Demorou, mas a ex-primeira-dama Michelle Bolsonaro finalmente deu sinais de haver percebido que suas desavenças públicas com o enteado Flávio favoreciam os adversários. “Briga tem em toda família”, diz agora.

Por conta

Difícil Lula retribuir a Nabor Wanderley (Rep-PB) o apoio público que recebeu de Hugo Motta (Rep-PB), filho do candidato ao Senado. O petista vai pedir votos para Veneziano Vital (MDB) e João Azevedo (PSB)

Vergonha histórica

Condenado à morte por crimes contra a humanidade, o ex-ditador sírio Bashar al-Assad foi um dos “ídolos” da esquerda por atacar os EUA sistematicamente.

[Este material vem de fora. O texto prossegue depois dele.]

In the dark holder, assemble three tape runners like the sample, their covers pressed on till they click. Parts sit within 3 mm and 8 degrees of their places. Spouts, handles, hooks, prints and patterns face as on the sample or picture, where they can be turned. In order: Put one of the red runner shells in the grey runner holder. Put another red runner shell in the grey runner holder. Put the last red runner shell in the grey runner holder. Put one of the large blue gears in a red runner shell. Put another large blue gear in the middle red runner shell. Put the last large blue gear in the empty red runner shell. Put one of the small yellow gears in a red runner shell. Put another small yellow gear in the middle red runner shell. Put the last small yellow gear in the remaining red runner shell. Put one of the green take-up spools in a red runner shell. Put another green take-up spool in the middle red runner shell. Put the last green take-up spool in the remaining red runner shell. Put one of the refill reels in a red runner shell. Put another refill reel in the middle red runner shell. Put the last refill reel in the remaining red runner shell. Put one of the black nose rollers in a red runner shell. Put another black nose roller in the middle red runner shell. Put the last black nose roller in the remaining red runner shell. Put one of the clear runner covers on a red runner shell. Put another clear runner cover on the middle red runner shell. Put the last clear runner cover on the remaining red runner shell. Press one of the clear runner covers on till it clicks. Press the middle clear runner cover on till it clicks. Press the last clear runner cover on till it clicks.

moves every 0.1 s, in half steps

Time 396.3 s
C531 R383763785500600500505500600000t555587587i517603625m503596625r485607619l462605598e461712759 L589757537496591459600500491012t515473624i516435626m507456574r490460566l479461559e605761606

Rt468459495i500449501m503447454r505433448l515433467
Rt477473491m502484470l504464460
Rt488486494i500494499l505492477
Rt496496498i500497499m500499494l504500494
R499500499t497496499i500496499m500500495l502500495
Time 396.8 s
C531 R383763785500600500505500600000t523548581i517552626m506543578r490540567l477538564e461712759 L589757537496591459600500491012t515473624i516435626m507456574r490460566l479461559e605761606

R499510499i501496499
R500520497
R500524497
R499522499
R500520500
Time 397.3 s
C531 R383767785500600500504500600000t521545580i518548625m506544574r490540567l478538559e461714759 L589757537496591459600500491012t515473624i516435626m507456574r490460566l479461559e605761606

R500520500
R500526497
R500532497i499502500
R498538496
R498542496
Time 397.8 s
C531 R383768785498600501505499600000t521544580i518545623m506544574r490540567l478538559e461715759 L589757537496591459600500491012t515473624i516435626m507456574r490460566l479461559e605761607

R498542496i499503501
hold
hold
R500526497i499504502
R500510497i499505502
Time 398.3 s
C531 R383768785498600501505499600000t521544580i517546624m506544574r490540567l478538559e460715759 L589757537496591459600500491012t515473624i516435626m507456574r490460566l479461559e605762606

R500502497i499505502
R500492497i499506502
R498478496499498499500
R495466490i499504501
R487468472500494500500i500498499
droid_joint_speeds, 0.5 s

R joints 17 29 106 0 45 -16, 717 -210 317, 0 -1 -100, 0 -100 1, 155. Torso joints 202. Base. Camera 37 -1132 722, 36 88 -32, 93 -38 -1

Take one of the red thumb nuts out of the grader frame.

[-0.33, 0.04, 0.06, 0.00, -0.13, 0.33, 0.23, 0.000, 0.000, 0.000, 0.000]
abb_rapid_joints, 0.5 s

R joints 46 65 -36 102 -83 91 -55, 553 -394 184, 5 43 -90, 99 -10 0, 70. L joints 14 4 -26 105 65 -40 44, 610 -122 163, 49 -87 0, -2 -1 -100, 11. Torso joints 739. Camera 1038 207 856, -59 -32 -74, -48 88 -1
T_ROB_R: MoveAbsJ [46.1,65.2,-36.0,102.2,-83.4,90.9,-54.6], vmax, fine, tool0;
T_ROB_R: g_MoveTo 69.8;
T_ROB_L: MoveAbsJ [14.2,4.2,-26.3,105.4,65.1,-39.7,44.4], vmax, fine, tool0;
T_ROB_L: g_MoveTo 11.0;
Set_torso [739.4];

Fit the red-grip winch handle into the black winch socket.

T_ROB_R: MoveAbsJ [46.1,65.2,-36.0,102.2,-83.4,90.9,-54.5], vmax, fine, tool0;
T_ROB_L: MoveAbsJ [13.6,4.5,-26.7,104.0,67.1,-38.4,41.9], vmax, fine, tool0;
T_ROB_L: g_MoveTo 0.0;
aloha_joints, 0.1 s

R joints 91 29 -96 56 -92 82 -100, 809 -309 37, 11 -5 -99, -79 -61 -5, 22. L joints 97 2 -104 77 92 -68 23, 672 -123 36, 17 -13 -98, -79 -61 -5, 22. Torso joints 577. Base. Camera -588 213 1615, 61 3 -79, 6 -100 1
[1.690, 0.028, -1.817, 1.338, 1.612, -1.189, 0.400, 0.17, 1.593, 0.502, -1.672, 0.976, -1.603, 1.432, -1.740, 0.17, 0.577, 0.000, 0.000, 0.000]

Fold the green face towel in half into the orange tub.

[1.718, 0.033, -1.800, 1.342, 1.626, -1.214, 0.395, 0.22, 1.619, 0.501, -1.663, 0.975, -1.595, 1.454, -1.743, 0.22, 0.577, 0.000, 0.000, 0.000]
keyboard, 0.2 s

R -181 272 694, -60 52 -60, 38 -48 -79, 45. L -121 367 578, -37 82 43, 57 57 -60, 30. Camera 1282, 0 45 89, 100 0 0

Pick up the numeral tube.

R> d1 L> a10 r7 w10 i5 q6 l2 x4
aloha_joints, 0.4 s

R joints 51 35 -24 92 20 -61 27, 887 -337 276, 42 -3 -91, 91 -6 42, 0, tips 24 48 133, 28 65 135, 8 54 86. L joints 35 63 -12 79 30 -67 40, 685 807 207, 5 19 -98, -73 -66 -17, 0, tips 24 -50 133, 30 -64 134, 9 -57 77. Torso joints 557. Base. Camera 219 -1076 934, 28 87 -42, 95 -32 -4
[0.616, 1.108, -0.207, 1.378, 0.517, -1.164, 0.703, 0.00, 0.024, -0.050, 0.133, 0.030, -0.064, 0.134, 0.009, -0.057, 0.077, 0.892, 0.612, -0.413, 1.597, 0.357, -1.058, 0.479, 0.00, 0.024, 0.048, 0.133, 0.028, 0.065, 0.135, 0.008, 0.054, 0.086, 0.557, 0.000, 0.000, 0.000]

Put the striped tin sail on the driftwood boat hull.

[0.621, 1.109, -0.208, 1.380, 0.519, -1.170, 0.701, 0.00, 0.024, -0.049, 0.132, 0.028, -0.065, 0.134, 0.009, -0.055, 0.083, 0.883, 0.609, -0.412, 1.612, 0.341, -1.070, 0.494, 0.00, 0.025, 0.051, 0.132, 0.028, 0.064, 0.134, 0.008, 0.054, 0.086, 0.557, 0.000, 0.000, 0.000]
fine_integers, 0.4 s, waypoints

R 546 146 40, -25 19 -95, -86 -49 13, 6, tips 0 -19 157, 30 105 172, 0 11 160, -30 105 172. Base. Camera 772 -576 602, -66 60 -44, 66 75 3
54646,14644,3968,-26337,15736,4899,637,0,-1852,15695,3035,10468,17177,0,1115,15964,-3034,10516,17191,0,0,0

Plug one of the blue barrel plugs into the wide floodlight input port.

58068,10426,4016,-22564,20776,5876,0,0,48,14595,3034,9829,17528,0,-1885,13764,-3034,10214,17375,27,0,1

Em 2010, recebeu do então presidente Lula a maior condecoração brasileira: o Grande Colar da Ordem do Cruzeiro do Sul.

Esquema

Era pluripartidário o rolo de vereadores com facção que cobrava pedágio para acessar regiões de Sobral (CE). Os envolvidos, segundo a PF: Carlos do Calisto (PSB), Junim do Povo (Pode) e Mario Vicktor (União).

É simbólico

O segundo ato de campanha de Flávio Bolsonaro (PL) deve ser na cidade em que o pai sofreu um atentado promovido por ex-militante do Psol, em 2018. Flávio vai a Juiz de Fora (MG) em 17 de agosto.

Demora por quê?

Sob supervisão do Judiciário, de perito, da PF e do Ministério Público, Alfredo Gaspar, candidato a vice de Flávio (PL), já disponibilizou seu DNA para agilizar o confronto com amostra da suposta “vítima” exposta por Lindbergh Farias (PT) e Soraya Thronicke. Só falta o STF avaliar.

Pensando bem...

...política ainda é um excelente negócio.

PODER SEM PUDOR

Cláudio Humberto

Não te fresqueia, tchê

O líder gaúcho Flores da Cunha era do tipo que não guardava papas na língua e zelava pela reputação dos machos do Rio Grande do Sul. Mas, certa vez, num comício em Uruguaiana, ao ser saudado, um orador local exagerou nos elogios: “Bravo general, corpo de espartano, cérebro ateniense, coração de pomba, alma de dama...”. Ele chama o chefe político e ordena, interrompendo o discurso: “Tira esse demente daqui antes que ele me chame de fresco”.